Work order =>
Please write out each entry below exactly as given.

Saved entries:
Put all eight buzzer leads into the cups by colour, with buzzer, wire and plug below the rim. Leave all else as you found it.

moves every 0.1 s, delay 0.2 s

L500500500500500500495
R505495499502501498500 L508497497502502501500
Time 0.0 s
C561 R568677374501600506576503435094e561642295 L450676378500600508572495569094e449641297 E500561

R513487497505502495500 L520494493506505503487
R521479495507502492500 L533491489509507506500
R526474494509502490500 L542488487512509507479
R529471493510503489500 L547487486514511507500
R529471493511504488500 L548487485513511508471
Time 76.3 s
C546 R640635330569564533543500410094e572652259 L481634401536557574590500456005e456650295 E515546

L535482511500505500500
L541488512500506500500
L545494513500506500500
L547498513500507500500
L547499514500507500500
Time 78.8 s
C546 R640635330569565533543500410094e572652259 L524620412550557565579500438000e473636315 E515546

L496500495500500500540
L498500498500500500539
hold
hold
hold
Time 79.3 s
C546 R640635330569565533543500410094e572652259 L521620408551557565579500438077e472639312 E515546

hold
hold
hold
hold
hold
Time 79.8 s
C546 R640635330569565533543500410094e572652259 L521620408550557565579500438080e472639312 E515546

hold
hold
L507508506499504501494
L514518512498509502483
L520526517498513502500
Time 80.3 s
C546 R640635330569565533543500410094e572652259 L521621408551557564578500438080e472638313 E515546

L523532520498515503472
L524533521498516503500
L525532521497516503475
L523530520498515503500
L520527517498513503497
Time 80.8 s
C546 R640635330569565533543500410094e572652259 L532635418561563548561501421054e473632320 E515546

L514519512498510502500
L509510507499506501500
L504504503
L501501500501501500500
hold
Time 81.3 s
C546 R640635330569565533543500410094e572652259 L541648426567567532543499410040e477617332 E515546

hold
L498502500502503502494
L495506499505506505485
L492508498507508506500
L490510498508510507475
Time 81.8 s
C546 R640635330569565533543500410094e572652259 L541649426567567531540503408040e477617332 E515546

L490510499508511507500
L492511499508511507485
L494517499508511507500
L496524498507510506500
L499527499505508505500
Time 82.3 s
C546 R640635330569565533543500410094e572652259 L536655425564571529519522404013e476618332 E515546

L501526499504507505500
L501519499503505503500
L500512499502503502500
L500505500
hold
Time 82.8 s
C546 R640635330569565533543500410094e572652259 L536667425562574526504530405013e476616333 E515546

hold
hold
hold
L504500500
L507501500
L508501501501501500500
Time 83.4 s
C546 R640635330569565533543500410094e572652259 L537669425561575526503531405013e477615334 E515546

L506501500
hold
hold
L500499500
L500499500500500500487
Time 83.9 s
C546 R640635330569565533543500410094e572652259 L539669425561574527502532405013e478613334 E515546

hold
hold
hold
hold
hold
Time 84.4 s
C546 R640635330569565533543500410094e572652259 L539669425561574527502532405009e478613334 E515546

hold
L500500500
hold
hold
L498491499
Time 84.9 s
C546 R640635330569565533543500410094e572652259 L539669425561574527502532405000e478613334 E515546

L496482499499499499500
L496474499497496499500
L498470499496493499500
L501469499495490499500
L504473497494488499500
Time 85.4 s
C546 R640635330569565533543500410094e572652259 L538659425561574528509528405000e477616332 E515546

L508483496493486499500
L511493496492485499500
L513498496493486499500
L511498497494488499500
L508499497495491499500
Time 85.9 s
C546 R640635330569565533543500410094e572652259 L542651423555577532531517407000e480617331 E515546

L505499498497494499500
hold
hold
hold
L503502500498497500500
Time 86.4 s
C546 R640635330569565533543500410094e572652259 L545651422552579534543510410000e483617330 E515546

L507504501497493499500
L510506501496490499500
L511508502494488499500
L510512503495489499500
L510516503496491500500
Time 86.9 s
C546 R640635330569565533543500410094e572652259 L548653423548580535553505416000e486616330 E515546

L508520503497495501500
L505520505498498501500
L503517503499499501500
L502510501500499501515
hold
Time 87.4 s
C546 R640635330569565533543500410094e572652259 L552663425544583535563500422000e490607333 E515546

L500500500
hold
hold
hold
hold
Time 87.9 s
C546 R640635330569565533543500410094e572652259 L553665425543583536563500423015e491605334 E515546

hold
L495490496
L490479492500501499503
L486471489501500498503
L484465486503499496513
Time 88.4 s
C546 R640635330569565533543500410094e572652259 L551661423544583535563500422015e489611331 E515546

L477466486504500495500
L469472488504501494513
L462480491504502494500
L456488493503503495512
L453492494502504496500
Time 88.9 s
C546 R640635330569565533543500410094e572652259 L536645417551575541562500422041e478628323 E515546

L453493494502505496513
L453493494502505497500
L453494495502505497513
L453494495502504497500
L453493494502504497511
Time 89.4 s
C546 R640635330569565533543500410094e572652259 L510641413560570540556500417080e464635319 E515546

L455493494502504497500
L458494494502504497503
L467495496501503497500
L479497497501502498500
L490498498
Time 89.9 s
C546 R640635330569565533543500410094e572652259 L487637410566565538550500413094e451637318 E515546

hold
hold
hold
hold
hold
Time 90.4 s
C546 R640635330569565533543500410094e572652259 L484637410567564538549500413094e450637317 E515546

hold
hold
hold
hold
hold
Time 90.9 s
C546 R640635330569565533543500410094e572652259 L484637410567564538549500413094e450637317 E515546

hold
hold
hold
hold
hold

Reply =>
Put all eight buzzer leads into the cups by colour, with buzzer, wire and plug below the rim. Leave all else as you found it.

moves every 0.1 s, delay 0.2 s

L500500500500500500495
R505495499502501498500 L508497497502502501500
Time 0.0 s
C561 R568677374501600506576503435094e561642295 L450676378500600508572495569094e449641297 E500561

R513487497505502495500 L520494493506505503487
R521479495507502492500 L533491489509507506500
R526474494509502490500 L542488487512509507479
R529471493510503489500 L547487486514511507500
R529471493511504488500 L548487485513511508471
Time 76.3 s
C546 R640635330569564533543500410094e572652259 L481634401536557574590500456005e456650295 E515546

L535482511500505500500
L541488512500506500500
L545494513500506500500
L547498513500507500500
L547499514500507500500
Time 78.8 s
C546 R640635330569565533543500410094e572652259 L524620412550557565579500438000e473636315 E515546

L496500495500500500540
L498500498500500500539
hold
hold
hold
Time 79.3 s
C546 R640635330569565533543500410094e572652259 L521620408551557565579500438077e472639312 E515546

hold
hold
hold
hold
hold
Time 79.8 s
C546 R640635330569565533543500410094e572652259 L521620408550557565579500438080e472639312 E515546

hold
hold
L507508506499504501494
L514518512498509502483
L520526517498513502500
Time 80.3 s
C546 R640635330569565533543500410094e572652259 L521621408551557564578500438080e472638313 E515546

L523532520498515503472
L524533521498516503500
L525532521497516503475
L523530520498515503500
L520527517498513503497
Time 80.8 s
C546 R640635330569565533543500410094e572652259 L532635418561563548561501421054e473632320 E515546

L514519512498510502500
L509510507499506501500
L504504503
L501501500501501500500
hold
Time 81.3 s
C546 R640635330569565533543500410094e572652259 L541648426567567532543499410040e477617332 E515546

hold
L498502500502503502494
L495506499505506505485
L492508498507508506500
L490510498508510507475
Time 81.8 s
C546 R640635330569565533543500410094e572652259 L541649426567567531540503408040e477617332 E515546

L490510499508511507500
L492511499508511507485
L494517499508511507500
L496524498507510506500
L499527499505508505500
Time 82.3 s
C546 R640635330569565533543500410094e572652259 L536655425564571529519522404013e476618332 E515546

L501526499504507505500
L501519499503505503500
L500512499502503502500
L500505500
hold
Time 82.8 s
C546 R640635330569565533543500410094e572652259 L536667425562574526504530405013e476616333 E515546

hold
hold
hold
L504500500
L507501500
L508501501501501500500
Time 83.4 s
C546 R640635330569565533543500410094e572652259 L537669425561575526503531405013e477615334 E515546

L506501500
hold
hold
L500499500
L500499500500500500487
Time 83.9 s
C546 R640635330569565533543500410094e572652259 L539669425561574527502532405013e478613334 E515546

hold
hold
hold
hold
hold
Time 84.4 s
C546 R640635330569565533543500410094e572652259 L539669425561574527502532405009e478613334 E515546

hold
L500500500
hold
hold
L498491499
Time 84.9 s
C546 R640635330569565533543500410094e572652259 L539669425561574527502532405000e478613334 E515546

L496482499499499499500
L496474499497496499500
L498470499496493499500
L501469499495490499500
L504473497494488499500
Time 85.4 s
C546 R640635330569565533543500410094e572652259 L538659425561574528509528405000e477616332 E515546

L508483496493486499500
L511493496492485499500
L513498496493486499500
L511498497494488499500
L508499497495491499500
Time 85.9 s
C546 R640635330569565533543500410094e572652259 L542651423555577532531517407000e480617331 E515546

L505499498497494499500
hold
hold
hold
L503502500498497500500
Time 86.4 s
C546 R640635330569565533543500410094e572652259 L545651422552579534543510410000e483617330 E515546

L507504501497493499500
L510506501496490499500
L511508502494488499500
L510512503495489499500
L510516503496491500500
Time 86.9 s
C546 R640635330569565533543500410094e572652259 L548653423548580535553505416000e486616330 E515546

L508520503497495501500
L505520505498498501500
L503517503499499501500
L502510501500499501515
hold
Time 87.4 s
C546 R640635330569565533543500410094e572652259 L552663425544583535563500422000e490607333 E515546

L500500500
hold
hold
hold
hold
Time 87.9 s
C546 R640635330569565533543500410094e572652259 L553665425543583536563500423015e491605334 E515546

hold
L495490496
L490479492500501499503
L486471489501500498503
L484465486503499496513
Time 88.4 s
C546 R640635330569565533543500410094e572652259 L551661423544583535563500422015e489611331 E515546

L477466486504500495500
L469472488504501494513
L462480491504502494500
L456488493503503495512
L453492494502504496500
Time 88.9 s
C546 R640635330569565533543500410094e572652259 L536645417551575541562500422041e478628323 E515546

L453493494502505496513
L453493494502505497500
L453494495502505497513
L453494495502504497500
L453493494502504497511
Time 89.4 s
C546 R640635330569565533543500410094e572652259 L510641413560570540556500417080e464635319 E515546

L455493494502504497500
L458494494502504497503
L467495496501503497500
L479497497501502498500
L490498498
Time 89.9 s
C546 R640635330569565533543500410094e572652259 L487637410566565538550500413094e451637318 E515546

hold
hold
hold
hold
hold
Time 90.4 s
C546 R640635330569565533543500410094e572652259 L484637410567564538549500413094e450637317 E515546

hold
hold
hold
hold
hold
Time 90.9 s
C546 R640635330569565533543500410094e572652259 L484637410567564538549500413094e450637317 E515546

hold
hold
hold
hold
hold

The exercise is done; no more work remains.